Perl, Spreadsheet::ParseExcel, Parsing an XLS file with mixed encodings
February 3rd, 2010
No comments
We are using the Perl module, Spreadsheet::ParseExcel->new to parse XLS files and insert the results into a UTF8 MySQL database.
I came across an interesting situation with a Microsoft Excel file, where only 3 fields of the 12 are encoded as UTF-16BE, the rest are latin1.
Parsing a file with mixed encoding returns unexpected results, since the data in the spreadsheet looks correct, but parsing in it one receives incorrect characters.
Here is some code using Encode::Guess which will resolve the mixed encoding issue.

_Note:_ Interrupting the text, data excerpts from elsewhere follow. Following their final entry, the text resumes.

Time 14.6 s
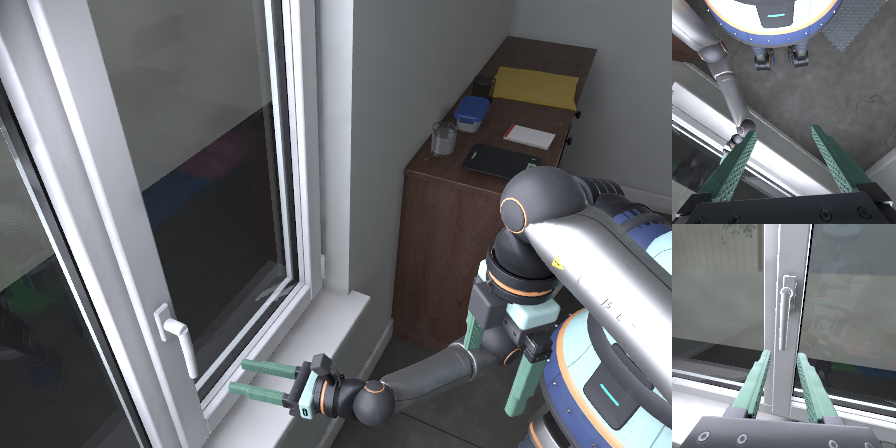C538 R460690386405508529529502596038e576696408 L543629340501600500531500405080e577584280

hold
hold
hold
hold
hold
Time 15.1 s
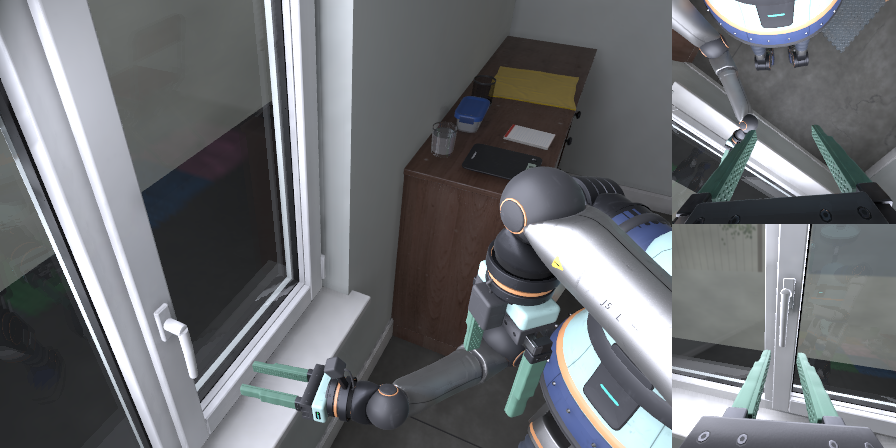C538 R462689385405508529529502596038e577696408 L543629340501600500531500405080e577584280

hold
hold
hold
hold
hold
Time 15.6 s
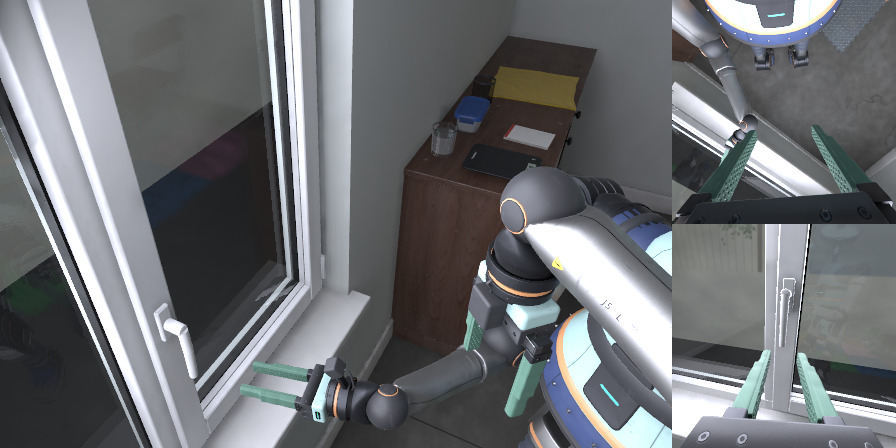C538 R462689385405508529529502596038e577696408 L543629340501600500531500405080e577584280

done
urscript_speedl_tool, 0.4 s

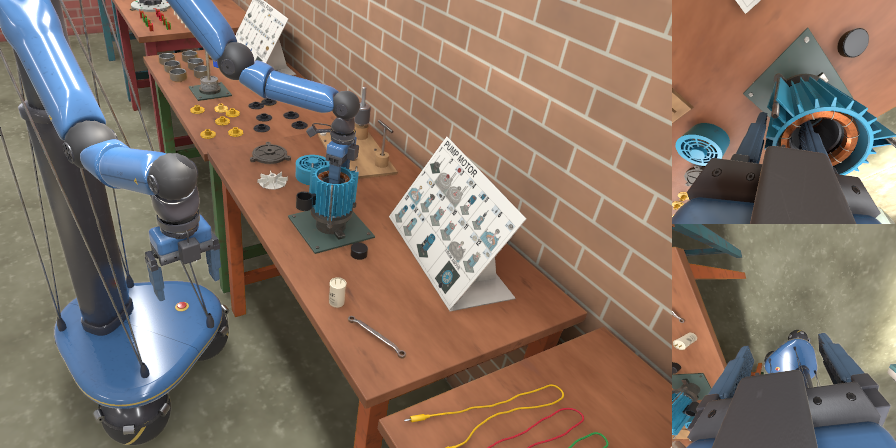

my $enc = guess_encoding($text); # use Encode::Guess;
if (ref $enc) {
$descr = decode($enc->name, $text);
}
else { # convert to utf8, does not turn on utf8 flag
from_to($text, "iso-8859-1", "utf8");
}
or, if you are already expecting UTF8 data, or more specifically, data with the utf8 flag turned on (perl 5.8.* - see perldoc Encode)
use Encode qw/decode from_to/;
use Encode::Guess;
if (! utf8::is_utf8($val)) { # ok, its not utf8, what is it?
my $enc = guess_encoding($val); # use Encode::Guess;
if (ref $enc) {
$val = decode($enc->name, $val); #turns on utf8 flag
}
}
(you would have to use these on a field-by-field/val-by-val basis obviously)